Image 14
The Lambdoma as a Model
Pattern developed by Albert von Thimus (1806-1878)
Model drafted and constructed by Peter Neubäcker
In 1868, Baron Albert von Thimus published his two-volume book Die harmonikale Symbolik des Alterthums,
in which he develops, among other things, the Lambdoma-he considered it
to be the rediscovery of a Pythagorean scheme, but it was more likely a
new construction in the Pythagorean spirit. From ancient times we only
know of the Lambdoma's basic form, from which it got its name: when all
whole numbers expressed as fractions, and their reciprocals, are
arranged in two basal series in the form of the Greek letter Λ, this image emerges:

These basal series simultaneously represent the overtone series and its
reflection, the undertone series.
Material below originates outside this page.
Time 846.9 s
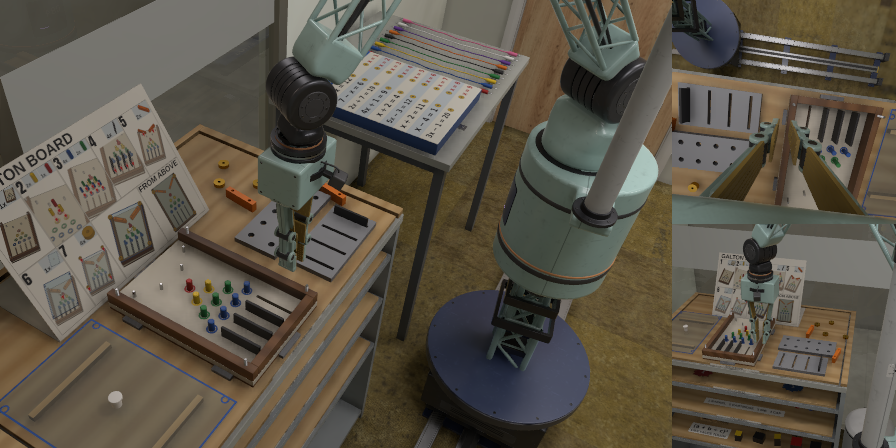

If the space between them is filled
out in terms of the overtone series for each undertone, or vice versa,
the result is the complete diagram, which can be continued in both
directions without limit. Image 14 is from Kayser's Lehrbuch der Harmonik, and goes up to index 16; the model exhibited goes up to index 32.
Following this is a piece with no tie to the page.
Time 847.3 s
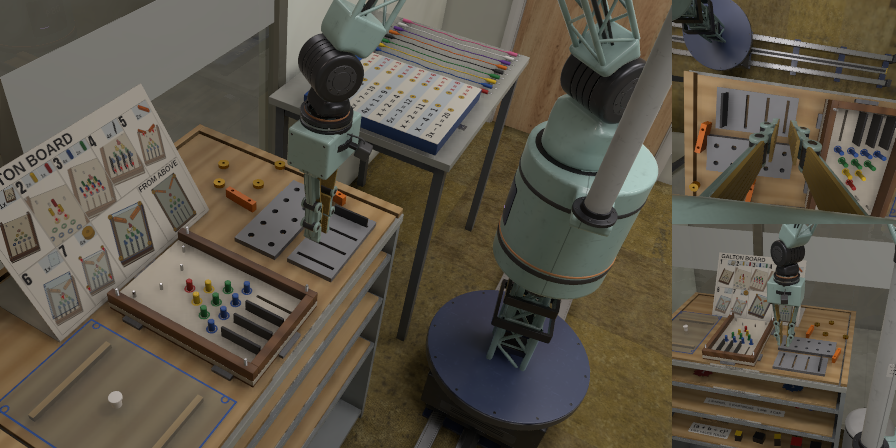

This diagram exhibits various peculiarities which are highly
interesting both musically and symbolically. One of these peculiarities
is that all fractions that have the same tone-value are connected by a
straight line, and all these lines meet at a point which is actually
outside the diagram: the point 0/0. These lines are called equal-tone
lines; the string in the model represents one of these equal-tone lines
in each position. If the string is positioned, for example, at the
value 2/3, it can be seen also to pass through the values 4/6, 6/9,
8/12, etc., which all produce a fifth. At the same time the bridge on
the monochord marks off precisely these proportions, so that the ratio
2/3 is audible as a fifth (the upper part of the string represents the
interval in each case). The second string represents the base tone,
always remaining the same. In this manner all numeric proportions can
be made audible in the model.
Peter Neubäcker

Image 15
Spatial Logarithmic Illustration of the Lambdoma
by Rudolf Stössel
Displayed at the exhibition “Phenomena” in Zurich, 1984
Photo by Dieter Trüstedt
The
structures of the Lambdoma can be further clarified by illustrating the
values that exist in each field in the third dimension. For example,
the values 1/1, 2/1, 3/1, and 4/1 represent the single, doubled,
tripled, and quadrupled string lengths of the monochord, which can then
be built in a model as column heights reaching upwards.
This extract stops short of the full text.